Merge remote-tracking branch 'upstream/master'

fzilan · fzilan · commit d043f7fce0eb · 2025-04-10T21:02:04.000+08:00
diff --git a/README.md b/README.md
@@ -5,12 +5,13 @@ This repository contains SoTA algorithms, models, and interesting projects in th
 ONE is short for "ONE for all"
 
 ## News
-- [2025.02.21] We support DeepSeek [Janus-Pro](https://huggingface.co/deepseek-ai/Janus-Pro-7B), a SoTA multimodal understanding and generation model. See [here](examples/janus) 🔥
+- [2025.04.10] We release MindONE [v0.3.0](https://github.com/mindspore-lab/mindone/releases/tag/v0.3.0). More than 15 SoTA generative models are added, including Flux, CogView4, OpenSora2.0, Movie Gen 30B , CogVideoX 5B~30B. Have fun!
+- [2025.02.21] We support DeepSeek [Janus-Pro](https://huggingface.co/deepseek-ai/Janus-Pro-7B), a SoTA multimodal understanding and generation model.
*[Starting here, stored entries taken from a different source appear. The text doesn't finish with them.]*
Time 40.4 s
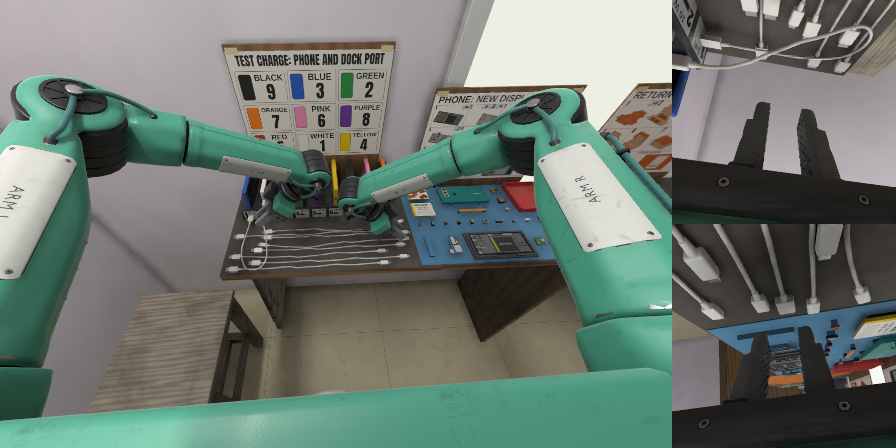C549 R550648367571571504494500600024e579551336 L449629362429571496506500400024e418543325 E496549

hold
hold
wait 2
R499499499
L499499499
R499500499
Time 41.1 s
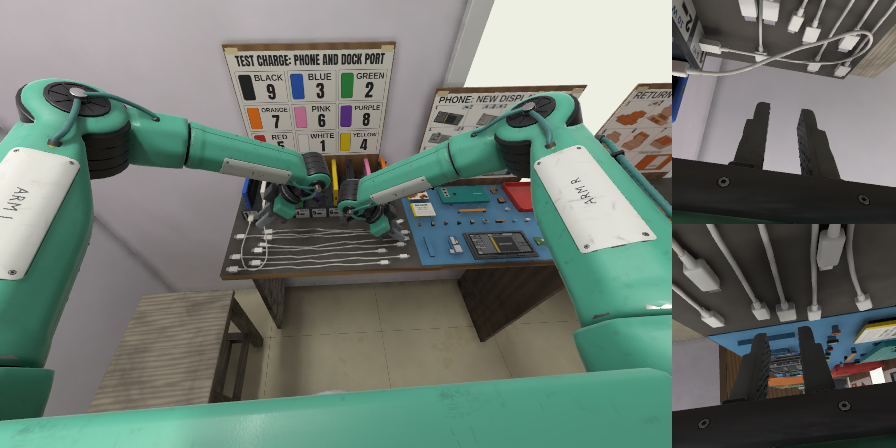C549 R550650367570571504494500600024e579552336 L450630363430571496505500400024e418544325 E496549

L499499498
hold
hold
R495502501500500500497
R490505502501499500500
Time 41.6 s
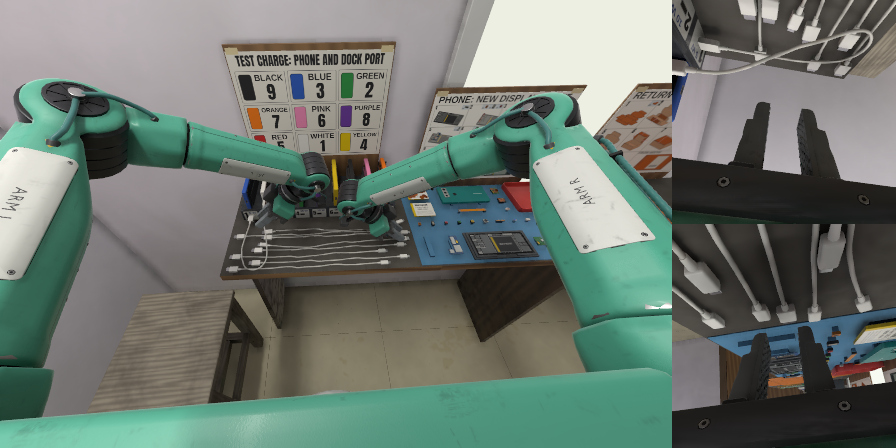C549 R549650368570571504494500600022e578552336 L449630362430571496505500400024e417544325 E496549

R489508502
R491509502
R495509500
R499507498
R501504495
See [here](examples/janus)
 - [2024.11.06] MindONE [v0.2.0](https://github.com/mindspore-lab/mindone/releases/tag/v0.2.0) is released
 
 ## Quick tour
 
-To install MindONE v0.2.0, please install [MindSpore 2.3.1](https://www.mindspore.cn/install) and run `pip install mindone`
+To install MindONE v0.3.0, please install [MindSpore 2.5.0](https://www.mindspore.cn/install) and run `pip install mindone`
 
 Alternatively, to install the latest version from the `master` branch, please run.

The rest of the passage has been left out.